Two Minutes Of Your Time

August 2008 is a month I will never forget. It was the month that we found out that our beautiful daughter was deaf and the month in which it seemed our lives would never be the same again.

In March of 2009, Alice was fitted with a cochlear implant and since then her progress has been breathtaking. This has only been possible for two reasons: Alice’s determination,patience and desire to learn and the unique help and support we have received along the way from Auditory Verbal UK.

Auditory Verbal UK is a national charity which teaches deaf children with hearing aids or cochlear implants to listen and speak. After three years of family-based Auditory verbal therapy, over 80% close the language gap and enter mainstream schools alongside their hearing friends. The charity works directly with 60 families and reaches out to many more through training programmes for professionals across the UK.

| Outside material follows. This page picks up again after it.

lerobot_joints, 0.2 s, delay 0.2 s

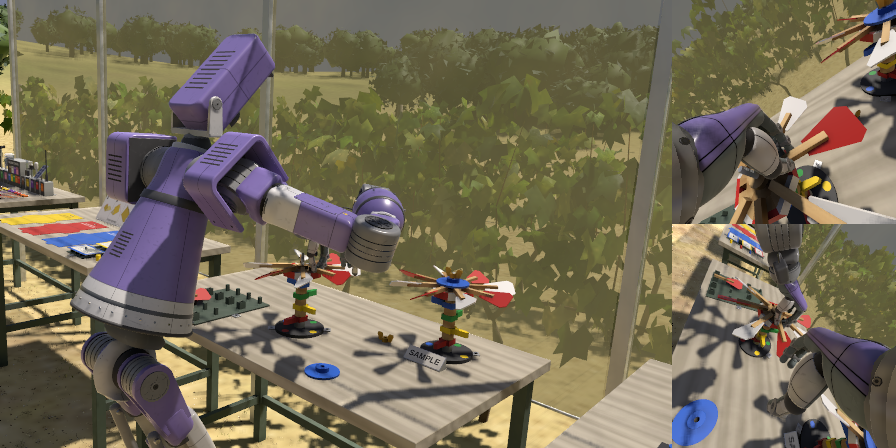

Three years ago, Chris (Alice’s Daddy), Andy (Alice’s Godfather) and James sat down and decided that, as rowers of historical prowess, that to spend a week or so rowing the Upper Thames would be an experience we would always cherish and look back on with fond memories in our old age. We are now doing it for a real purpose.

91 Miles, 30 locks, in three days not seven. That’s 10-12 hours rowing a day. We must be mad.

Not every family currently has the ability to access the wonderful work and support that AV UK provide. We are aiming to raise £3,000 (or well North of) to help other families to see and experience the benefits Alice has been lucky enough to enjoy.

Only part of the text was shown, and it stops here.